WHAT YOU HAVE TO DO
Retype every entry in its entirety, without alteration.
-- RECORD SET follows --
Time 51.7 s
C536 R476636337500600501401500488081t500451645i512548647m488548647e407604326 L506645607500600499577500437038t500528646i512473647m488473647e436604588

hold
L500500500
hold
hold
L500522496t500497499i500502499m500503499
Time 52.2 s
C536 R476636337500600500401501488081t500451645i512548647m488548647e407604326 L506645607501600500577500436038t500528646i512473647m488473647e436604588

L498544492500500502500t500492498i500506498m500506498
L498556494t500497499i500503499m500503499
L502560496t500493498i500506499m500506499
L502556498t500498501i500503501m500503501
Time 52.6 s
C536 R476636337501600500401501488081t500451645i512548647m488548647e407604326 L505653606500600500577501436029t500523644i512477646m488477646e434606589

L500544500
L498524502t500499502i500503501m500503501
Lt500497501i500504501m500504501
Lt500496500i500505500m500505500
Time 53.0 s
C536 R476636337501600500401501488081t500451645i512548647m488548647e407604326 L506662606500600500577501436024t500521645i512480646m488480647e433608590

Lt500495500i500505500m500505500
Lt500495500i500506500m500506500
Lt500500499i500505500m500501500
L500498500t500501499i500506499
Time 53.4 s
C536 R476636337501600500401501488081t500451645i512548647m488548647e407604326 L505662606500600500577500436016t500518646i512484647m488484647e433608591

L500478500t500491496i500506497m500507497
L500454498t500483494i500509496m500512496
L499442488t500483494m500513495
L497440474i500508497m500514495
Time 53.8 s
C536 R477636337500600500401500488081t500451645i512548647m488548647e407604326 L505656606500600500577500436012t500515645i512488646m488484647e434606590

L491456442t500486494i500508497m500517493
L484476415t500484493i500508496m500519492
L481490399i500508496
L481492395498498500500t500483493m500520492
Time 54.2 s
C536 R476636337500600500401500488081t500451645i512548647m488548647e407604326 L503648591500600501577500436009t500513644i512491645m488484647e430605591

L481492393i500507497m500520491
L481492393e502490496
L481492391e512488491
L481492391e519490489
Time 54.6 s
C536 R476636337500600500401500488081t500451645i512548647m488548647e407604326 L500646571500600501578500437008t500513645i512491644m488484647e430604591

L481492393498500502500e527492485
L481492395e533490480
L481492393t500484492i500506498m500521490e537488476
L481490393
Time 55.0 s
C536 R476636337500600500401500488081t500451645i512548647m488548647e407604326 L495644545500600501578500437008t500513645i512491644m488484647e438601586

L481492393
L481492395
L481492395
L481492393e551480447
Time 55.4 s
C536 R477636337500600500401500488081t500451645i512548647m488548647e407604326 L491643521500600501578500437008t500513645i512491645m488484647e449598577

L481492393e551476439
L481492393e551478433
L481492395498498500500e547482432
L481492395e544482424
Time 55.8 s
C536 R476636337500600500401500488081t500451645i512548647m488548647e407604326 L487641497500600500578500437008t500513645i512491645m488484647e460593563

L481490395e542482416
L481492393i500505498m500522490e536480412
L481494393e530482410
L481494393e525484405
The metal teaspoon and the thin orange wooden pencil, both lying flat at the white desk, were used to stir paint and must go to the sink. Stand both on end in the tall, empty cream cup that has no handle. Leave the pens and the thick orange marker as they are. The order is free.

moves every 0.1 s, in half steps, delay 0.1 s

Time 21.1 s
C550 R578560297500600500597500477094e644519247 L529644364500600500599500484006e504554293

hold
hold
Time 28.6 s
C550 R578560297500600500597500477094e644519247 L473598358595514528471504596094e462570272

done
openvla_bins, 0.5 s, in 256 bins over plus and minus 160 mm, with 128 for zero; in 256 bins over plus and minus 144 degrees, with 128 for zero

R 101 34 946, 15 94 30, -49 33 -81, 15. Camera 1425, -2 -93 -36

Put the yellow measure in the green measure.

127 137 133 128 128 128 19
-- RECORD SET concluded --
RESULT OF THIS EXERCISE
Time 51.7 s
C536 R476636337500600501401500488081t500451645i512548647m488548647e407604326 L506645607500600499577500437038t500528646i512473647m488473647e436604588

hold
L500500500
hold
hold
L500522496t500497499i500502499m500503499
Time 52.2 s
C536 R476636337500600500401501488081t500451645i512548647m488548647e407604326 L506645607501600500577500436038t500528646i512473647m488473647e436604588

L498544492500500502500t500492498i500506498m500506498
L498556494t500497499i500503499m500503499
L502560496t500493498i500506499m500506499
L502556498t500498501i500503501m500503501
Time 52.6 s
C536 R476636337501600500401501488081t500451645i512548647m488548647e407604326 L505653606500600500577501436029t500523644i512477646m488477646e434606589

L500544500
L498524502t500499502i500503501m500503501
Lt500497501i500504501m500504501
Lt500496500i500505500m500505500
Time 53.0 s
C536 R476636337501600500401501488081t500451645i512548647m488548647e407604326 L506662606500600500577501436024t500521645i512480646m488480647e433608590

Lt500495500i500505500m500505500
Lt500495500i500506500m500506500
Lt500500499i500505500m500501500
L500498500t500501499i500506499
Time 53.4 s
C536 R476636337501600500401501488081t500451645i512548647m488548647e407604326 L505662606500600500577500436016t500518646i512484647m488484647e433608591

L500478500t500491496i500506497m500507497
L500454498t500483494i500509496m500512496
L499442488t500483494m500513495
L497440474i500508497m500514495
Time 53.8 s
C536 R477636337500600500401500488081t500451645i512548647m488548647e407604326 L505656606500600500577500436012t500515645i512488646m488484647e434606590

L491456442t500486494i500508497m500517493
L484476415t500484493i500508496m500519492
L481490399i500508496
L481492395498498500500t500483493m500520492
Time 54.2 s
C536 R476636337500600500401500488081t500451645i512548647m488548647e407604326 L503648591500600501577500436009t500513644i512491645m488484647e430605591

L481492393i500507497m500520491
L481492393e502490496
L481492391e512488491
L481492391e519490489
Time 54.6 s
C536 R476636337500600500401500488081t500451645i512548647m488548647e407604326 L500646571500600501578500437008t500513645i512491644m488484647e430604591

L481492393498500502500e527492485
L481492395e533490480
L481492393t500484492i500506498m500521490e537488476
L481490393
Time 55.0 s
C536 R476636337500600500401500488081t500451645i512548647m488548647e407604326 L495644545500600501578500437008t500513645i512491644m488484647e438601586

L481492393
L481492395
L481492395
L481492393e551480447
Time 55.4 s
C536 R477636337500600500401500488081t500451645i512548647m488548647e407604326 L491643521500600501578500437008t500513645i512491645m488484647e449598577

L481492393e551476439
L481492393e551478433
L481492395498498500500e547482432
L481492395e544482424
Time 55.8 s
C536 R476636337500600500401500488081t500451645i512548647m488548647e407604326 L487641497500600500578500437008t500513645i512491645m488484647e460593563

L481490395e542482416
L481492393i500505498m500522490e536480412
L481494393e530482410
L481494393e525484405
The metal teaspoon and the thin orange wooden pencil, both lying flat at the white desk, were used to stir paint and must go to the sink. Stand both on end in the tall, empty cream cup that has no handle. Leave the pens and the thick orange marker as they are. The order is free.

moves every 0.1 s, in half steps, delay 0.1 s

Time 21.1 s
C550 R578560297500600500597500477094e644519247 L529644364500600500599500484006e504554293

hold
hold
Time 28.6 s
C550 R578560297500600500597500477094e644519247 L473598358595514528471504596094e462570272

done
openvla_bins, 0.5 s, in 256 bins over plus and minus 160 mm, with 128 for zero; in 256 bins over plus and minus 144 degrees, with 128 for zero

R 101 34 946, 15 94 30, -49 33 -81, 15. Camera 1425, -2 -93 -36

Put the yellow measure in the green measure.

127 137 133 128 128 128 19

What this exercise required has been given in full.